From October 15, 1932, when the airline came into being, Air-India has flown many different aircraft ranging from the famous Puss Moth, a wood-n-fabric affair, which began it all on the mud flats of Juhu, and such long forgotten pre-war types as the Leopard Moth, the DH-86, the DH-89 and the Stinson; to the more familiar post-war-types as the Dakota, the Viking, the Skymaster, the Constellation and the Super Constellation.

Then in the sixties, came the Boeing 707s, the Boeing 747-200s in the seventies. In the eighties came the Airbus 300-B4s, the Airbus 310-300s and the Boeing 747-300s.

The luxurious Boeing 747-400, equipped with all the latest inflight gadgetry such as skyphone and airshow, joined the fleet in the nineties.

Every one of these aeroplanes had a personality. They were as individualistic as the men who flew them.

Some were docile and had endearing traits, others were willful, lively and had a mind of their own. Their quirks and peculiarities were the rage and despair of pilots and engineers.

Today, everyone remembers them with affection like old friends.

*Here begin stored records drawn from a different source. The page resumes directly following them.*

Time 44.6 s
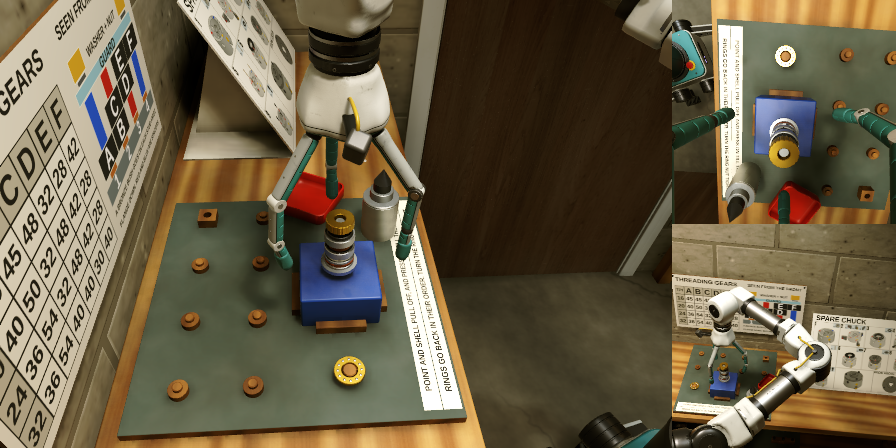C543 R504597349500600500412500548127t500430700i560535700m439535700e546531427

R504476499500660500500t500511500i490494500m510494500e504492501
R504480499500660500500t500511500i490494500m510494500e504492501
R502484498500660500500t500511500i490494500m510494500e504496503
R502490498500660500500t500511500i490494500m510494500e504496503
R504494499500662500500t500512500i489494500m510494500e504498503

As Ernest K.Gann says in his 'Fate is the Hunter': "The only characteristic all airliners share is that... upon proper urging they are normally capable of leaving the earth's surface. Otherwise the various types, regardless of their natural origin are as individual as breeds of animals. air india,air tickets to india,air india flight,air india office,air fares to india,air india flight schedule

"The Stinson A is thought of as wanting a firm hand else it can very quickly prove more treacherous than an unfanged cobra.. In contrast, the DC-3 is an amiable cow grazing placidly in the higher-pasturelands, marvellously forgiving of the most clumsy pilot. Its immediate predecessor, the DC-2, is not such a docile beast, although from a distance the unknowing can easily mistake one for the other."

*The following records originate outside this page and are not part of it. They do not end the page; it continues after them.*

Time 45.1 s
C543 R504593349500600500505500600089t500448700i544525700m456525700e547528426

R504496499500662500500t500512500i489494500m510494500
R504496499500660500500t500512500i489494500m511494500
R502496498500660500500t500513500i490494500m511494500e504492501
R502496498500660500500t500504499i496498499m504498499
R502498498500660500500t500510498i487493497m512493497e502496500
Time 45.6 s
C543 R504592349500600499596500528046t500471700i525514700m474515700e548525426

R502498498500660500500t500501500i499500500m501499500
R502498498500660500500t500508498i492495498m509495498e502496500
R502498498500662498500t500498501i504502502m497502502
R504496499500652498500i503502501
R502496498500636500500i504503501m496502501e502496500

Gann's instructor on the DC-2 described it in this way : "You won't have any trouble in the air, she flies sweetly enough. But a DC-2 on the ground has ideas of its own.. Never get the idea you know how to land a DC-2. You may make fifty perfect landings and the fifty-first will humble you for weeks afterwards.

"These are stiff-legged brutes and once they start bounding, you had better shove the nose down hard or you'll continue the gallop until you fall off on a wing or run clear out of field".

When you see them now, they look like sweet little birds. Their voices muted, relics of a by-gone era, incapable of causing anxious moments to any pilot or engineer, remnants of history to remind us of the successive milestones in the history of Air-India.

These magnificent flying machines are Air-India's history. Look at each of them now, especially the pre-war types, and try to imagine them in their true setting.

Aircraft designed with extra room space per passenger. Aeroplanes equipped with the most modern entertainment options and airshow.